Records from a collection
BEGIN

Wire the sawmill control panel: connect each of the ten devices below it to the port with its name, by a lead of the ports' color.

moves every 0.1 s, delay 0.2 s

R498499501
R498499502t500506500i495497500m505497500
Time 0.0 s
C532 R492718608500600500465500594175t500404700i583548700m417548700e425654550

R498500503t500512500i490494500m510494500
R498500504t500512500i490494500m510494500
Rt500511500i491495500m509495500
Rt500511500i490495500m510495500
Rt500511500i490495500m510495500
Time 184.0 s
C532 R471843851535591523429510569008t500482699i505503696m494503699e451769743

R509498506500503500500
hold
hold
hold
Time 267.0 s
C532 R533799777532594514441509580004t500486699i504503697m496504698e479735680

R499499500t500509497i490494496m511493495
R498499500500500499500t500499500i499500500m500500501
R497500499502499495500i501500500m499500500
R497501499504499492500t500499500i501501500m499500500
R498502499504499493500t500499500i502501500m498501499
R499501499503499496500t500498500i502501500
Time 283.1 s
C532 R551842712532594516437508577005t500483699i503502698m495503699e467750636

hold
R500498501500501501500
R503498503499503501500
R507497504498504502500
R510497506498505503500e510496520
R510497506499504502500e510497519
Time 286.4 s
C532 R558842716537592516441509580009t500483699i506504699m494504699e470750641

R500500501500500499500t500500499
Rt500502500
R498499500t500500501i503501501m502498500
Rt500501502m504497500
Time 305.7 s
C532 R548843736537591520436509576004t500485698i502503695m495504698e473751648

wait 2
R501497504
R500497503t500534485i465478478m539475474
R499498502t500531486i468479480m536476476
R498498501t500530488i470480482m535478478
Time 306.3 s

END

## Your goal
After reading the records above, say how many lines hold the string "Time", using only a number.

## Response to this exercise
7